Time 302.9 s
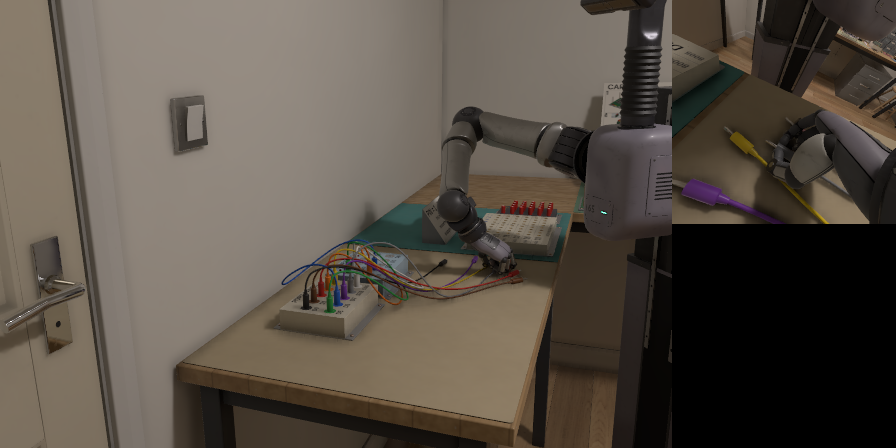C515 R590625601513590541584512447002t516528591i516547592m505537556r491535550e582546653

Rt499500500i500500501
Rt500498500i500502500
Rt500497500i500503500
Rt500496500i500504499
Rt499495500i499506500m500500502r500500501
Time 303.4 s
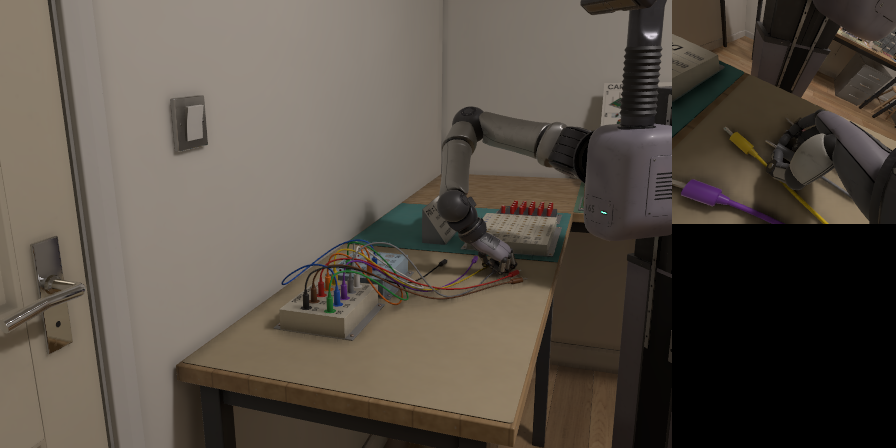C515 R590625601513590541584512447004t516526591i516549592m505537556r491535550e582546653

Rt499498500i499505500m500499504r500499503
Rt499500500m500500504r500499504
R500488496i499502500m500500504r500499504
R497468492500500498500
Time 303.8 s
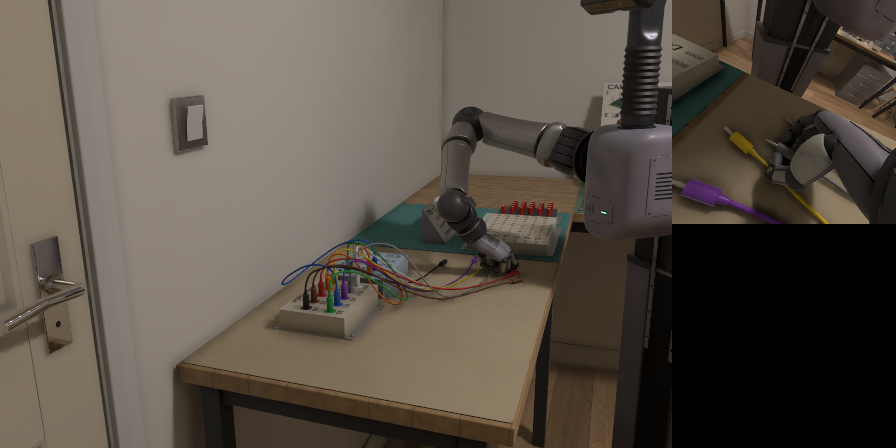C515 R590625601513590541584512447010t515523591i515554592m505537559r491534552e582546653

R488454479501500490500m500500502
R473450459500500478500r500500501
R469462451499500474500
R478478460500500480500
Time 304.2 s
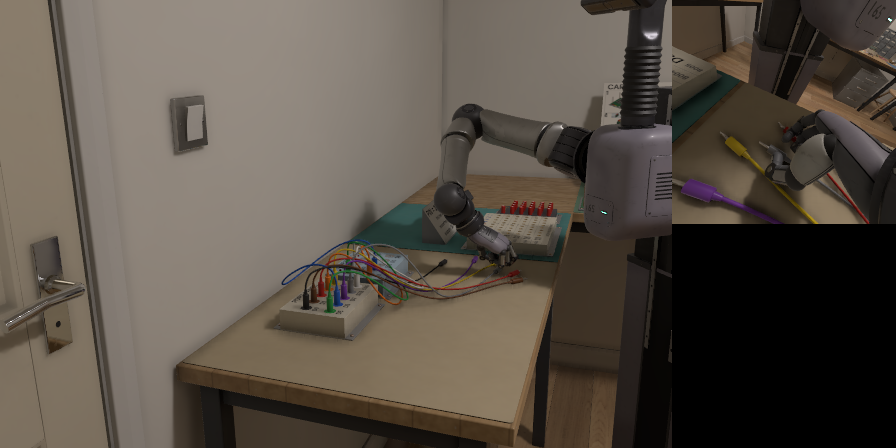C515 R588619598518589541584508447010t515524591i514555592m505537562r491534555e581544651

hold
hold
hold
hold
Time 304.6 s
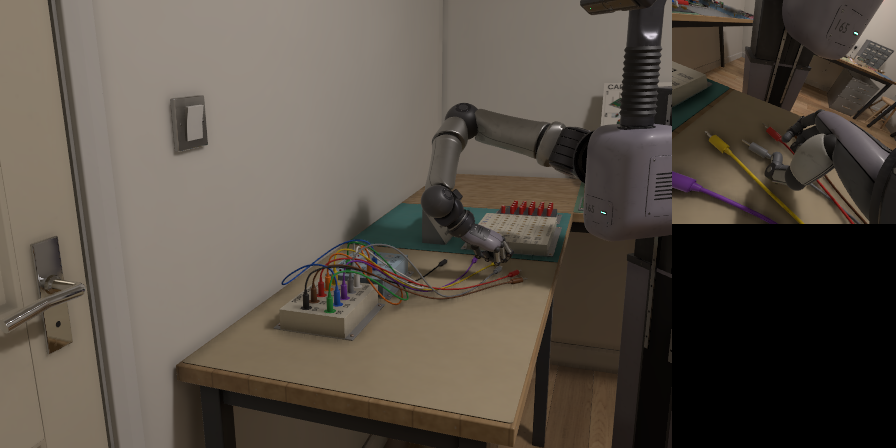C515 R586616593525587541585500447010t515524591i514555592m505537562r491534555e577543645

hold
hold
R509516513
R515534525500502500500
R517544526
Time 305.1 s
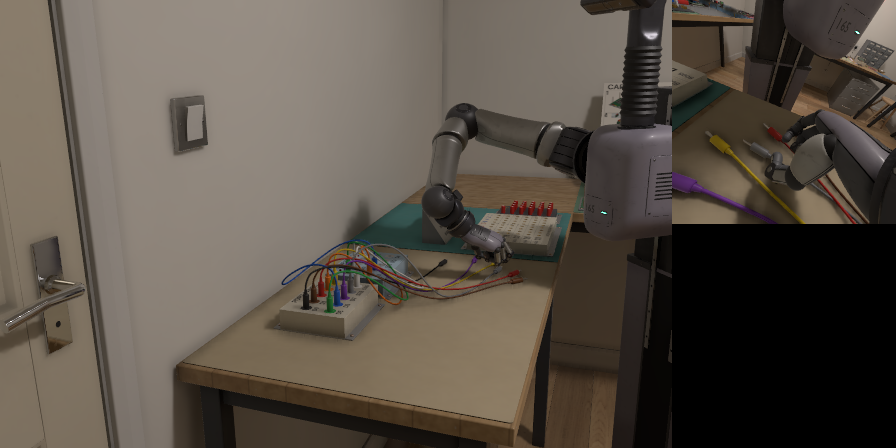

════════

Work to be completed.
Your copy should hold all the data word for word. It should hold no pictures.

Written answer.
Time 302.9 s
C515 R590625601513590541584512447002t516528591i516547592m505537556r491535550e582546653

Rt499500500i500500501
Rt500498500i500502500
Rt500497500i500503500
Rt500496500i500504499
Rt499495500i499506500m500500502r500500501
Time 303.4 s
C515 R590625601513590541584512447004t516526591i516549592m505537556r491535550e582546653

Rt499498500i499505500m500499504r500499503
Rt499500500m500500504r500499504
R500488496i499502500m500500504r500499504
R497468492500500498500
Time 303.8 s
C515 R590625601513590541584512447010t515523591i515554592m505537559r491534552e582546653

R488454479501500490500m500500502
R473450459500500478500r500500501
R469462451499500474500
R478478460500500480500
Time 304.2 s
C515 R588619598518589541584508447010t515524591i514555592m505537562r491534555e581544651

hold
hold
hold
hold
Time 304.6 s
C515 R586616593525587541585500447010t515524591i514555592m505537562r491534555e577543645

hold
hold
R509516513
R515534525500502500500
R517544526
Time 305.1 s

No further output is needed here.